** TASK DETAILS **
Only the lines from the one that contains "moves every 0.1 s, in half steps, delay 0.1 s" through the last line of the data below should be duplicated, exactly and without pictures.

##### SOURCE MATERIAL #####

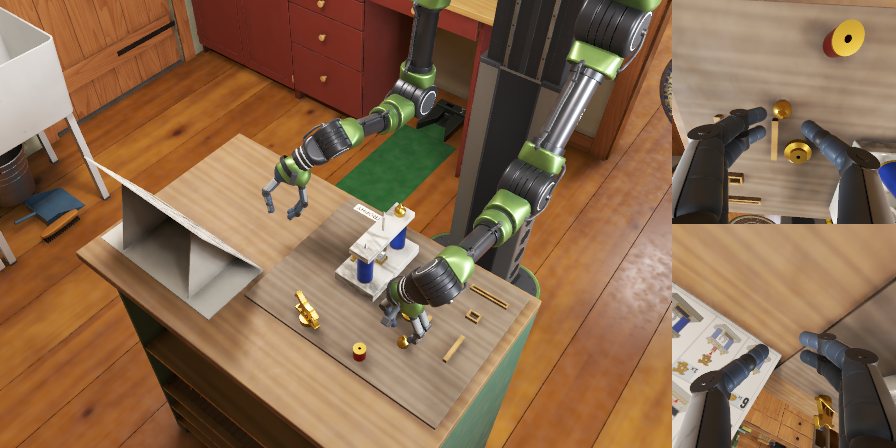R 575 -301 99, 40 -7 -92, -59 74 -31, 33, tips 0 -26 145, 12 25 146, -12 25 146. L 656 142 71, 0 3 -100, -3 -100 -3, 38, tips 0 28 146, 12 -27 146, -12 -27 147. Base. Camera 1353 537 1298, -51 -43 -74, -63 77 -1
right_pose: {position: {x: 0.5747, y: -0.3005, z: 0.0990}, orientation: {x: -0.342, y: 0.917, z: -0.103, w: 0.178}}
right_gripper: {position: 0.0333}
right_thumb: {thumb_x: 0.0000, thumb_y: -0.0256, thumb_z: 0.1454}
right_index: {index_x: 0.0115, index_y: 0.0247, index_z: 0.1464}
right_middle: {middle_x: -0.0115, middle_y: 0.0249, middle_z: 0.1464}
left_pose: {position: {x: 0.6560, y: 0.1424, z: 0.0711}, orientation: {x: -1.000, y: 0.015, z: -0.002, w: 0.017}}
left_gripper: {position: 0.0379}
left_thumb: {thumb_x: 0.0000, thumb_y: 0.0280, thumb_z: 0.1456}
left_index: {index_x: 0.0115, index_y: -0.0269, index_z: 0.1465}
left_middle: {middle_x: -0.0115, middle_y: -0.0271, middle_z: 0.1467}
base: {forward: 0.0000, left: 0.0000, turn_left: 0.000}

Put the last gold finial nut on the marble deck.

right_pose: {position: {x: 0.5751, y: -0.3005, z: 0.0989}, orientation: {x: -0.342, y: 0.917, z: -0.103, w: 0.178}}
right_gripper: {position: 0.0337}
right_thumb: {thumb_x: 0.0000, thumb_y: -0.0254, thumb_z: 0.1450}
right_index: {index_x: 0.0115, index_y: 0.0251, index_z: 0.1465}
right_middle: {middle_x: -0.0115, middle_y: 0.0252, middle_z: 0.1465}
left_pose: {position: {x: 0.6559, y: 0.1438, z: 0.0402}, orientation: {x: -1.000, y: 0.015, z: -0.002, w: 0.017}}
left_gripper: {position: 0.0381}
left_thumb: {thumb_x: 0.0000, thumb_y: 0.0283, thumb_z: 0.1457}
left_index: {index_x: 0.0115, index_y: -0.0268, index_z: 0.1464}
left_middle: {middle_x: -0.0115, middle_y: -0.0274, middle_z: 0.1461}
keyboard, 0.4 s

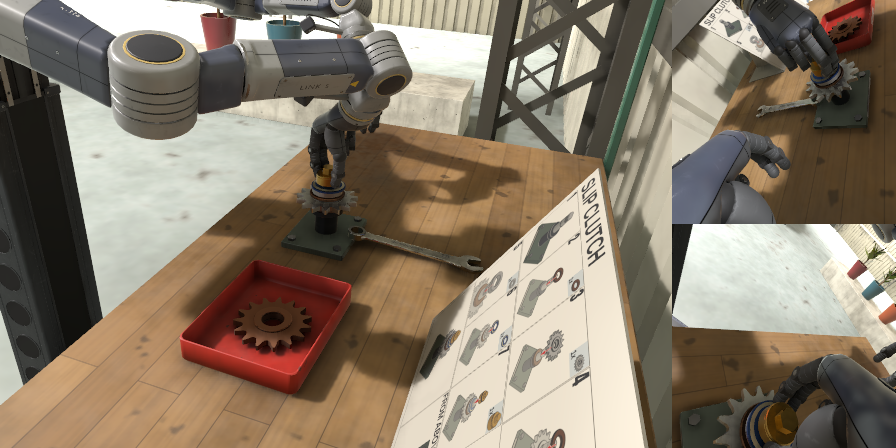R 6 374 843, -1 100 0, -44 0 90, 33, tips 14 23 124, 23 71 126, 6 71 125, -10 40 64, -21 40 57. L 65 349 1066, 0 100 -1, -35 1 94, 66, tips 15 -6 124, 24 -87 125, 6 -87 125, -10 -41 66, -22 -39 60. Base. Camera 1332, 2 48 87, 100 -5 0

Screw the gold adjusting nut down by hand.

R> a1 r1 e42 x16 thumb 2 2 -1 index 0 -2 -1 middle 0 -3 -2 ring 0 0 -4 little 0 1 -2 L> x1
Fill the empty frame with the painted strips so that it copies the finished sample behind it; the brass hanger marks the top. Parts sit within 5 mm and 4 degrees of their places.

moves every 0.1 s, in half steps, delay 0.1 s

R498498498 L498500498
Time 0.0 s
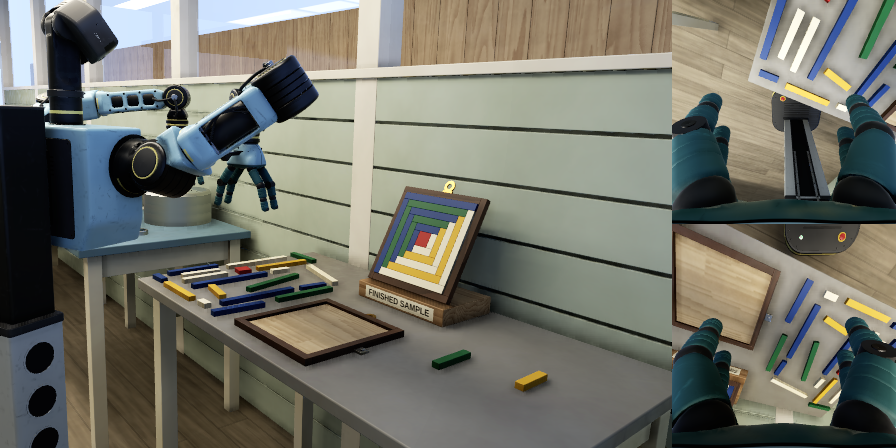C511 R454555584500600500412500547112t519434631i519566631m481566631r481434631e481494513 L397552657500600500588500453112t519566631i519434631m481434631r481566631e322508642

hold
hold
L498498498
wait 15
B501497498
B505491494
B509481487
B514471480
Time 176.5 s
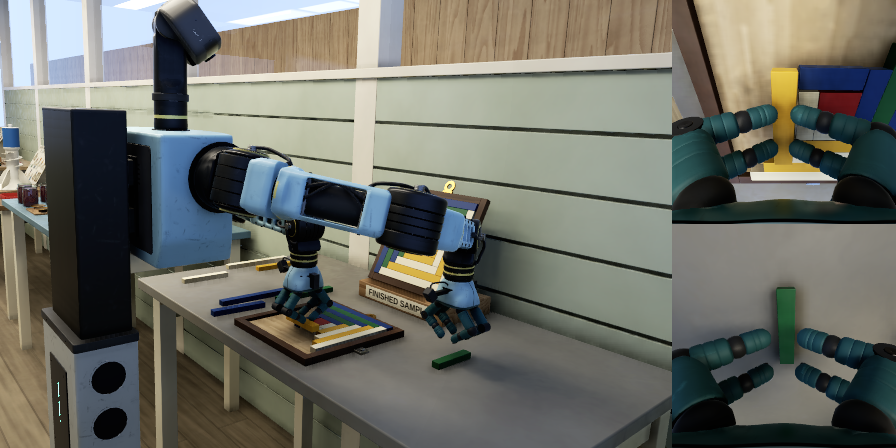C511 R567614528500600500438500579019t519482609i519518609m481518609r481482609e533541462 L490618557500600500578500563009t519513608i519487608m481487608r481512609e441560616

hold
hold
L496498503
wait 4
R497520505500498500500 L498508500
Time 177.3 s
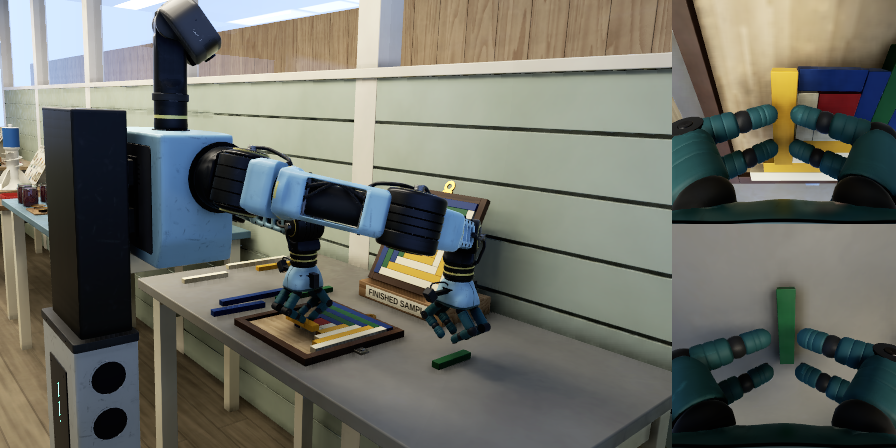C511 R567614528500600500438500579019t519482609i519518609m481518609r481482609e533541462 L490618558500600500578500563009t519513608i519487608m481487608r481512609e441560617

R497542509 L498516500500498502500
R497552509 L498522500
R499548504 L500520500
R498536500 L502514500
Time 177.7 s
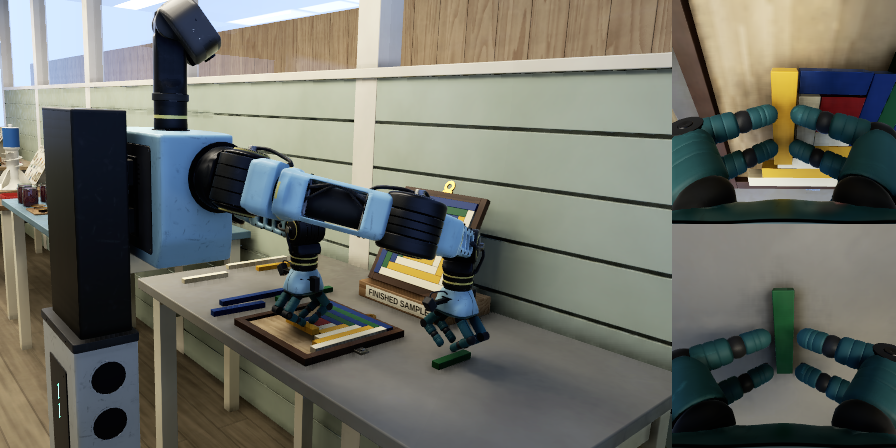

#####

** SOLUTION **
moves every 0.1 s, in half steps, delay 0.1 s

R498498498 L498500498
Time 0.0 s
C511 R454555584500600500412500547112t519434631i519566631m481566631r481434631e481494513 L397552657500600500588500453112t519566631i519434631m481434631r481566631e322508642

hold
hold
L498498498
wait 15
B501497498
B505491494
B509481487
B514471480
Time 176.5 s
C511 R567614528500600500438500579019t519482609i519518609m481518609r481482609e533541462 L490618557500600500578500563009t519513608i519487608m481487608r481512609e441560616

hold
hold
L496498503
wait 4
R497520505500498500500 L498508500
Time 177.3 s
C511 R567614528500600500438500579019t519482609i519518609m481518609r481482609e533541462 L490618558500600500578500563009t519513608i519487608m481487608r481512609e441560617

R497542509 L498516500500498502500
R497552509 L498522500
R499548504 L500520500
R498536500 L502514500
Time 177.7 s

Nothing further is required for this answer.